In their gut, Edie’s parents knew this wasn’t just another trial and tribulation of having an infant and a series of tests confirmed their instinct – in December of 2009, Edie was diagnosed with stage 4 neuroblastoma. Despite an aggressive treatment plan including multiple rounds of chemotherapy and surgeries, Edie’s cancer persisted.
It was determined that Edie was an eligible candidate for a clinical trial for children harboring a specific cancer causing gene, anaplastic lymphoma kinase (ALK). The trial was testing the effectiveness of a drug crizotinib that was already being used to treat lung cancer in adults and specifically looks to disrupt this gene. If all goes as plans, the cancer disappears.

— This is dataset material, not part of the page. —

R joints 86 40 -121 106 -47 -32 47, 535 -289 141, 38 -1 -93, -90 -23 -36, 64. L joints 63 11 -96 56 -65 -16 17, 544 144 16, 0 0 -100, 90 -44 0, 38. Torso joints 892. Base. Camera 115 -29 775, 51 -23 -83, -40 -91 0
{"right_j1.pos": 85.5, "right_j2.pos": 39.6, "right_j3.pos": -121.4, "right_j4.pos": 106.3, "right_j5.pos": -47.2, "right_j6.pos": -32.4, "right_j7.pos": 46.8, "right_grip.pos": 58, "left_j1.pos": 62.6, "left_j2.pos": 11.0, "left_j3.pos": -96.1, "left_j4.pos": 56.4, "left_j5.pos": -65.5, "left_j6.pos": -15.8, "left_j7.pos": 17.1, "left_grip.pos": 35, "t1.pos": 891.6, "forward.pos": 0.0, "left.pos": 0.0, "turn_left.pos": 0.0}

For 7 out of 8 kids who were enrolled in the trial, including Edie, this is exactly what happened – there is no trace of the cancer. Better yet, crizotinib is a pill as opposed to IV chemotherapy, with minimal toxicities associated with it in spite of high dosages, and within days of taking it – it helped reduce fevers, chills and pains that some of the kids were previously experiencing. Knowing that neuroblastoma is hereditary, after testing her mother Emily, it was confirmed that she also had neuroblastoma.

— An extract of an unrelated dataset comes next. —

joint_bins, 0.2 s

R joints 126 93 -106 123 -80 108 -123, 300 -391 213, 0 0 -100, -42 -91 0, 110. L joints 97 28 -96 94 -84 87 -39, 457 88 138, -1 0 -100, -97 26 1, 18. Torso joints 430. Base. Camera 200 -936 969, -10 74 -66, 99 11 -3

The research team, lead by Yael Mosse, MD, Director of Neuroblastoma Development Therapeutics Program at the Children’s Hospital of Philadelphia, noted that this kind of targeted therapy is encouraging not only because of its ability to treat the cancer, but also for having potentially less effects on healthy tissue. With the help of Dr. Yael Mosse, this targeted theraphy saved both Edie and Emily's lives.